Estrogen receptor (ER) transcriptional cross-talk after activation by 17beta-estradiol (E2) has been studied in considerable detail, but comparatively little is known about the ways in which synthetic estrogen-like chemicals, so-called xenoestrogens, interfere with these signalling pathways. E2 can stimulate rapid, non-genomic signalling events, such as activation of the Src/Ras/Erk signalling pathway. We investigated how activation of this pathway by E2, the estrogenic environmental contaminants o,p'-DDT, beta-HCH and p,p'-DDE, and epidermal growth factor (EGF) influences the expression of ER target genes, such as TFF1, ER, PR, BRCA1 and CCND1, and the proliferation of breast cancer cells. Despite commonalities in their estrogenicity as judged by cell proliferation assays, the environmental contaminants exhibited striking differences in their non-genomic and genomic signalling. The gene expression profiles of o,p'-DDT and beta-HCH resembled the effects observed with E2. In the case of beta-HCH this is surprising, considering its reported lack of affinity to the "classical" ER. The expression profiles seen with p,p'-DDE showed some similarities with E2, but overall, p,p'-DDE was a fairly weak transcriptional inducer of TFF1, ER, PR, BRCA1 and CCND1. We observed distinct differences in the non-genomic signalling of the tested compounds. p,p'-DDE was unable to stimulate Src and Erk1/Erk2 activations. The effects of E2 on Src and Erk1/Erk2 phosphorylation were transient and weak when compared to EGF, but beta-HCH induced strong and sustained activation of all tested kinases. Transcription of TFF1, ER, PR and BRCA1 by E2, o,p'-DDT and beta-HCH could be suppressed partially by inhibiting the Src/Ras/Erk pathway with PD 98059. However, this was not seen with p,p'-DDE. Our investigations show that the cellular activities of estrogens and xenoestrogens are the result of a combination of extranuclear (non-genomic) and nuclear (genomic) events and highlight the need to take non-genomic effects and signalling cross-talk into consideration, when screening for environmental estrogens. Otherwise, chemicals devoid of ER affinity, such as beta-HCH, but with an effect profile otherwise similar to estrogens might be overlooked in safety testing.

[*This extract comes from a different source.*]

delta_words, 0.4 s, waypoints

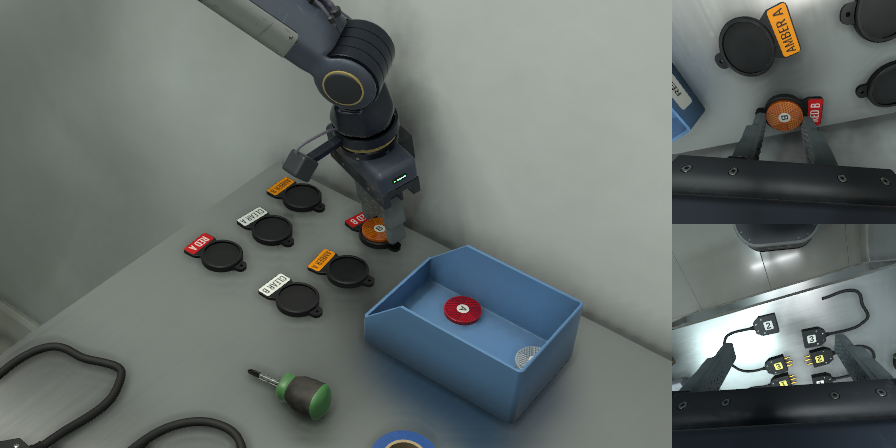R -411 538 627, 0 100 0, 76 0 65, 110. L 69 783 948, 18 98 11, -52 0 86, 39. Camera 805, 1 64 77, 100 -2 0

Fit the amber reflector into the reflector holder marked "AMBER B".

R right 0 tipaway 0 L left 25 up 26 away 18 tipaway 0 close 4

The total effective xenoestrogen burden, a biomarker of exposure to xenoestrogen mixtures, is predicted by the (anti)estrogenicity of its components

Appropriate biomarkers of human exposure are required for epidemiological studies of endocrine disruption. We addressed this issue by improving a standardized method to assess the total effective xenoestrogen burden (TEXB), a biomarker of xenoestrogen exposure. Extensive separation of xenoestrogens from endogenous hormones was made in 20 adipose tissue samples by HPLC, and two eluates were separated and tested in the E-Screen bioassay. An extensive fractionation protocol was also developed. The objective of this study was to investigate predictors of TEXB by using a multiple regression model after adjusting by confounding factors. The final model included the estrogenicity of 8 out of 11 individual 1-min fractions into which the xenoestrogen eluate was split and the marital status of patients, and it explained 97% of TEXB variability, and variables. Our results indicate that TEXB of complex mixtures can be accurately predicted from the estrogenicity of a small number of components.